1. A novel process for the recovery of a macrolide in substantially pure form comprising: a) treating the macrolide with water immiscible solvent followed by concentration, b) mixing with water, water miscible solvent or mixture thereof, c) performing hydrophobic interaction chromatography and collecting the fractions, d) extracting the fraction containing macrolide with water immiscible solvent followed by concentration, e) adding water miscible solvent to effect separation of impurities from the macrolide compound, f) performing silica gel chromatography and collecting the fractions, g) isolating the macrolide compound in substantially pure form.

2. A process as in claim 1, wherein the macrolide is selected from rapamycin, tacrolimus or immunomycin.

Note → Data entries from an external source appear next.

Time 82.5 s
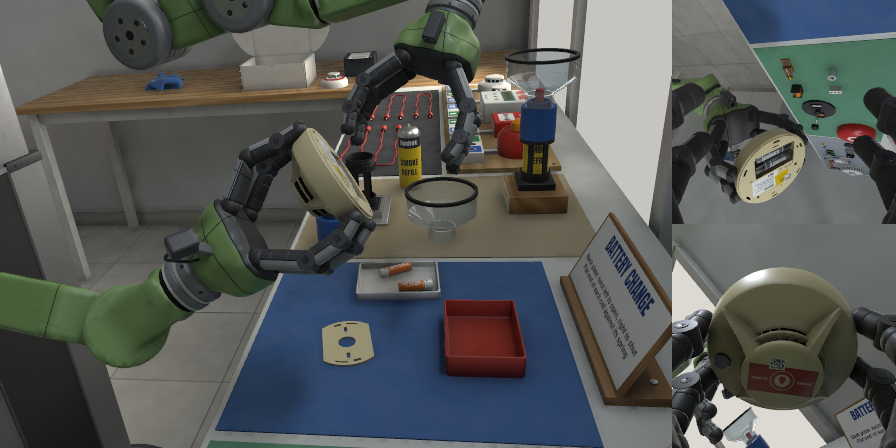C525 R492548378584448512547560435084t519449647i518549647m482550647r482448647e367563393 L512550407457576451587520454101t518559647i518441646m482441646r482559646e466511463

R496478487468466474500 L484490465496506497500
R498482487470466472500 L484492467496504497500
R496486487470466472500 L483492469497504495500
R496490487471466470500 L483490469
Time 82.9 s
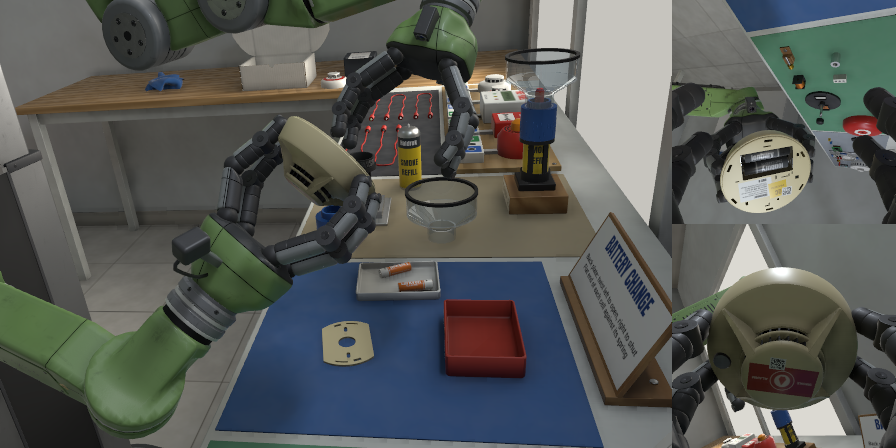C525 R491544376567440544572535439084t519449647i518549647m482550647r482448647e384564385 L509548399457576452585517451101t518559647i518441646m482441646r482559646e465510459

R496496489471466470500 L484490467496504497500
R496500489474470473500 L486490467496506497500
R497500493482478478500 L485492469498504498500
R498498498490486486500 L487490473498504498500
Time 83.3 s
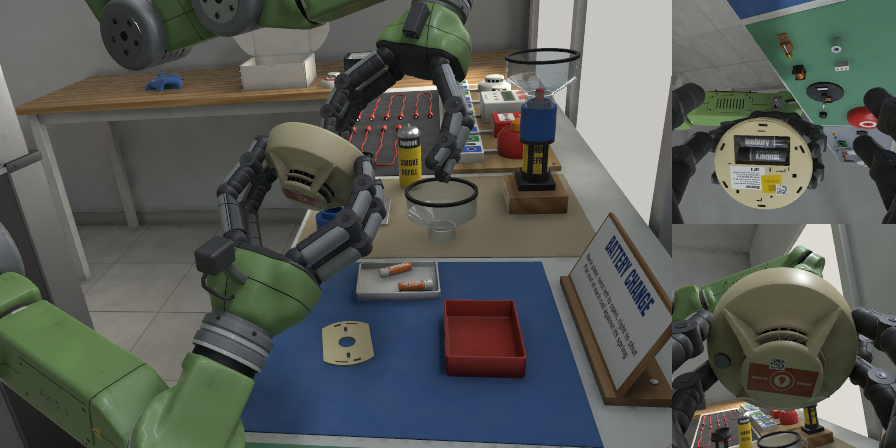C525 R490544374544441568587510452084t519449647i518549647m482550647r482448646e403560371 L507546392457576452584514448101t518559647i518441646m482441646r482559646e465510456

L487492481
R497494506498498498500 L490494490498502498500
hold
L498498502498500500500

3. A process as in claim 1, wherein the water immiscible solvent is selected from a group comprising hydrocarbons, heterocyclic compounds, ethers, esters or a mixture of two or more of these.

4. A process as in claim 3, wherein the water immiscible solvents is selected from benzene, toluene, hexane, butanol, dichloromethane-, chloroform, ethyl acetate, isobutylacetate, n-butyl acetate, t-butyl acetate or a mixture of two or more of these.

5. A process as in claim 1, wherein the water miscible solvent is selected from one or more among alcohol, ketone or dielectric aprotic solvent.

6. A process as in claim 5, wherein the water miscible solvent is selected one or more among methanol, ethanol, isopropyl alcohol, acetone or acetonitrile.

7. A process as in claim 1, wherein the hydrophobic interaction chromatography is performed using matrix selected from polystyrene divinyl benzene, methacrylates, polystyrene or matrix linked or coated with hydrophobic groups.

8. A process as in claim 1 step (e), wherein the solvent is selected from acetone, methanol or acetonitrile.

9. A process as in claim 1, wherein the macrolide compound is isolated by crystallization.

10. A process as in claim 9, wherein the crystallization is carried out in one or more solvents selected from ethyl acetate, diethyl ether or hexane.

11. A process as in claim 1, wherein the macrolide is obtained by fermentation.

12. A process as in claim 1, wherein the macrolide is obtained by synthetic process.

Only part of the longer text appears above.